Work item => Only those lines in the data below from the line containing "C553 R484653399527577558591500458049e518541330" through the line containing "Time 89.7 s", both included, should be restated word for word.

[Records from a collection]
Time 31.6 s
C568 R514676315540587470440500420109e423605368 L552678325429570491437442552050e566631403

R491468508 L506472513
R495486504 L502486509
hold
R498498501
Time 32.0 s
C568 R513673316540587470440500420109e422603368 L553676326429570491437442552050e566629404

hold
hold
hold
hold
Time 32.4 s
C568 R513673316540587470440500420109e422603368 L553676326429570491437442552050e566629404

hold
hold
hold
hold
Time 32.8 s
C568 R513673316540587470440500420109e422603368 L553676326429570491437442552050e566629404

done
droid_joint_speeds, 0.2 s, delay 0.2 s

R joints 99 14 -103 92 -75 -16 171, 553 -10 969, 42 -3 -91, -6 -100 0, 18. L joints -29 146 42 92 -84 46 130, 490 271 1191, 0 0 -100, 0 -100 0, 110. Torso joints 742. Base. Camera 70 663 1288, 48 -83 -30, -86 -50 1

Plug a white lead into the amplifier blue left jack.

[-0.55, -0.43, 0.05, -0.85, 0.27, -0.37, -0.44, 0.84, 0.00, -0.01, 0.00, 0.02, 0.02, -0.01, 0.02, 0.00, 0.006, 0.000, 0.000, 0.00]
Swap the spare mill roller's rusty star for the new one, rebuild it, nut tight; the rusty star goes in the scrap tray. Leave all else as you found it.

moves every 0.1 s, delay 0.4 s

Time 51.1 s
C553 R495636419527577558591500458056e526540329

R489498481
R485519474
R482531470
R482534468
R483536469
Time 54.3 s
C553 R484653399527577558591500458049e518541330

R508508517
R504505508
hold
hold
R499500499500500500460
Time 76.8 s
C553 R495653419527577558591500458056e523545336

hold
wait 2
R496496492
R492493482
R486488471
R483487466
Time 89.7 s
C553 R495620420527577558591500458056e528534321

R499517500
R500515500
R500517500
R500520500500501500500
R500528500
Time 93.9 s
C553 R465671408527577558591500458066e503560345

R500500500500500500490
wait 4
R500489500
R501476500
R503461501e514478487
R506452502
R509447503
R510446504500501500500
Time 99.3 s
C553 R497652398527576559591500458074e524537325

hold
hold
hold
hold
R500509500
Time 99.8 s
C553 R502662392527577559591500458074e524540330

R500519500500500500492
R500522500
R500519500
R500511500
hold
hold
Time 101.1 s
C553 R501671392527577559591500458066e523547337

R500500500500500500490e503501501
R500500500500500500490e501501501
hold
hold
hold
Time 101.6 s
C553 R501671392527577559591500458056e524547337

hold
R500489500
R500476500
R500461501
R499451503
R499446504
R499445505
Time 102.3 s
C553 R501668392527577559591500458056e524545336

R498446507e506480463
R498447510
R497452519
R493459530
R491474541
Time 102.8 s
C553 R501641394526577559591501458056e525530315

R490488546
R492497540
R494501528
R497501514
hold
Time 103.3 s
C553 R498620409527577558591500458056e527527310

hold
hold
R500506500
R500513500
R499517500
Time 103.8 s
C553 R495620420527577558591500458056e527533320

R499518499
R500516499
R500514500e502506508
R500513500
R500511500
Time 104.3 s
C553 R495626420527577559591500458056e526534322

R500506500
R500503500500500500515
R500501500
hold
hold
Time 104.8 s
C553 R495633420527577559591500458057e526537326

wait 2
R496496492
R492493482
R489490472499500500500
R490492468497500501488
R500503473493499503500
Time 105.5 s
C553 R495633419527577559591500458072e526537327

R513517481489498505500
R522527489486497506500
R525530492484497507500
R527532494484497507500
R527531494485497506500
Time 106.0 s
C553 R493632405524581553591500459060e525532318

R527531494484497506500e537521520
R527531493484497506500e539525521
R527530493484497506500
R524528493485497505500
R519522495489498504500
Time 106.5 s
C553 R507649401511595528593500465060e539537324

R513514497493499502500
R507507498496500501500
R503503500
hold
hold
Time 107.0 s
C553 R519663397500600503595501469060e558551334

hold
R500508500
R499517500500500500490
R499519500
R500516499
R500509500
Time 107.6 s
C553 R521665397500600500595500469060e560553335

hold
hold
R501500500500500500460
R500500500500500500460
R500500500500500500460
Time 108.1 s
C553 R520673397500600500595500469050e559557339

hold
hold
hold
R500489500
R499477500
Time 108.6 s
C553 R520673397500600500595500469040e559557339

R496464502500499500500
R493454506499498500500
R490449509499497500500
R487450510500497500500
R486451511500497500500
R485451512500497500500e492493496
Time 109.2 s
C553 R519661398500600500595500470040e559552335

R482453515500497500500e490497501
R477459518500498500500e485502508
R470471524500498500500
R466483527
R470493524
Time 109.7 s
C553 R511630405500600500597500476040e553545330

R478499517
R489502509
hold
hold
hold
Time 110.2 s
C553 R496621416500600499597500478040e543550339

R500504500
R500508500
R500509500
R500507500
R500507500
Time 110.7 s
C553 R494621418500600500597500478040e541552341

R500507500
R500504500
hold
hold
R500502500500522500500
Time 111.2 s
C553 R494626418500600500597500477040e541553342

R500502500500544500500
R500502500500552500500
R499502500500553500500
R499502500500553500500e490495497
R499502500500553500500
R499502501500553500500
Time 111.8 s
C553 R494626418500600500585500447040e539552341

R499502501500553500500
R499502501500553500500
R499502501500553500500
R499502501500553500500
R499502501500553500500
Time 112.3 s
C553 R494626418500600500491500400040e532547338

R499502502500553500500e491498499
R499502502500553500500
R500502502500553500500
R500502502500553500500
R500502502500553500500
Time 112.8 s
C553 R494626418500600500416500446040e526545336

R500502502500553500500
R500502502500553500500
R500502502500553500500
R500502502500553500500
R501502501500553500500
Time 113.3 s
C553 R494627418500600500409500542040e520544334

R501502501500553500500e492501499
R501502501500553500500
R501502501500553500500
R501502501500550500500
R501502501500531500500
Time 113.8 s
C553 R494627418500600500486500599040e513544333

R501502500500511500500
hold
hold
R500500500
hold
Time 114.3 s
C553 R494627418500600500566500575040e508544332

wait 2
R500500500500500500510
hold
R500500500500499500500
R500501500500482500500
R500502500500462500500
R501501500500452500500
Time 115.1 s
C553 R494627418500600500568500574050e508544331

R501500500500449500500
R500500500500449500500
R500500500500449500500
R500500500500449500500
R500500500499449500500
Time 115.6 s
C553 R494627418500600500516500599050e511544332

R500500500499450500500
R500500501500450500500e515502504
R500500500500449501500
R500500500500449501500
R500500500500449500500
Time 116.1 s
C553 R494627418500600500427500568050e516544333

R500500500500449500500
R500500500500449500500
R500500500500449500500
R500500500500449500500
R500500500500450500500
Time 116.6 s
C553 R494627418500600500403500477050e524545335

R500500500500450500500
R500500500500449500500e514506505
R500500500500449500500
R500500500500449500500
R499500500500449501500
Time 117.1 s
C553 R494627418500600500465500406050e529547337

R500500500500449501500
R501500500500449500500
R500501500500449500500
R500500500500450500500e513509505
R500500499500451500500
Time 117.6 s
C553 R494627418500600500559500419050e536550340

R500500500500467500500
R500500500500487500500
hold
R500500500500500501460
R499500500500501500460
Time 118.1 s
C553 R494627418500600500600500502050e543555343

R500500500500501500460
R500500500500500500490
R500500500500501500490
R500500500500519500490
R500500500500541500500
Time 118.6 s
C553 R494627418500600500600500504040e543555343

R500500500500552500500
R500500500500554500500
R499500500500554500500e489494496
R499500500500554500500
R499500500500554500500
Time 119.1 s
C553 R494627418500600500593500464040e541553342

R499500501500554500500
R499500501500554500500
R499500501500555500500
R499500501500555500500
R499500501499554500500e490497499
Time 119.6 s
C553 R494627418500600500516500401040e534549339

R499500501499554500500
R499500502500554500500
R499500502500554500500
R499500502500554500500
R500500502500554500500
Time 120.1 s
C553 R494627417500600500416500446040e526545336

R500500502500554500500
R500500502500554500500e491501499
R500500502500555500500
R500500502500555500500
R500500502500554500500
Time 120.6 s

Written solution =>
C553 R484653399527577558591500458049e518541330

R508508517
R504505508
hold
hold
R499500499500500500460
Time 76.8 s
C553 R495653419527577558591500458056e523545336

hold
wait 2
R496496492
R492493482
R486488471
R483487466
Time 89.7 s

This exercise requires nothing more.